Spinal Stenosis

Spinal stenosis is a spine condition where the spinal canal at one or more spinal levels is narrowed. This is common in people over the age of 50 and may or may not cause symptoms. Spinal stenosis can affect younger people that are born with a narrowed spinal canal.

Most cases of spinal stenosis are caused by gradual wear and tear of the spine with age. The spinal ligaments can become thickened and stiff.

​Osteoarthritis is the degenerative process of bones and joints that occurs as cartilage wears out. With osteoarthritis of the spine abnormal bone spurs can grow called osteophytes, these can grow into the spinal canal and vertebral joints, and can compress nerves

Spinal stenosis occurs most often in the lower back (lumbar spine) and the neck (cervical spine). Symptoms may build up gradually or start suddenly as the spinal canal becomes narrowed and pressure increases.

Symptoms of spinal stenosis

  • Back or neck pain
  • Numbness/tingling in a hand/arm/leg/foot
  • Walking difficulty
  • Weakness
  • Balance problems
  • Leg pain that is worse when walking and eases off with rest

Diagnosis of Spinal Stenosis

A Spine specialist will take a medical history and perform a physical examination. They might then organise further imaging tests to reach the diagnosis. These might include X-ray, MRI and CT scans.

Treatment of Spinal Stenosis

Often non-surgical treatments can help relieve the symptoms of spinal stenosis. Simple pain relief medications, anti-inflammatory medications and medications for nerve pain are also prescribed. Physiotherapy may help build up muscle strength, improve posture, flexibility and balance. Steroid injections (cortisone) can help relieve some of the inflammation around affected nerve roots.
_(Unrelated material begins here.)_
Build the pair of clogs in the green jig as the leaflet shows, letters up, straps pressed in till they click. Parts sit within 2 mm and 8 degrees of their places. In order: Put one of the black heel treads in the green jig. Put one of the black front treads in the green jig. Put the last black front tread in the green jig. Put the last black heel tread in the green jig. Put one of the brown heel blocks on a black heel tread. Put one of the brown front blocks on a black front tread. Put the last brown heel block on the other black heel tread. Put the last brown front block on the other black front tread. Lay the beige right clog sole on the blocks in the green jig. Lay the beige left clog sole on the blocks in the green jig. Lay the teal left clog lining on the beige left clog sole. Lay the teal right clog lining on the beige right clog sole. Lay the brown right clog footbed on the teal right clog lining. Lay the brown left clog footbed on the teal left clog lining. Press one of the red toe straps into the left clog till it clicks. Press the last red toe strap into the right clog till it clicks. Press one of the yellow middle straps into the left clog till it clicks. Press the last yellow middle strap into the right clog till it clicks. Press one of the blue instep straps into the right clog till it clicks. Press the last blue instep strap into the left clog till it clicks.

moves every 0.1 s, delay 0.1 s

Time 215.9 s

​Surgical treatments are reserved for cases where conservative measures are not sufficient. There are various types of spinal decompression surgery depending upon the type and cause of spinal stenosis. These procedures involve removing the portion of bone (vertebra) as well as the thickened spinal ligaments in order to permanently decompress the spinal canal. Allowing more space for the nerves to travel through and reverse the pressure symptoms of spinal stenosis.

​Types of surgery include laminectomy, foraminotomy, and spinal fusion may sometimes be required to join two spine bones to one another to improve symptoms.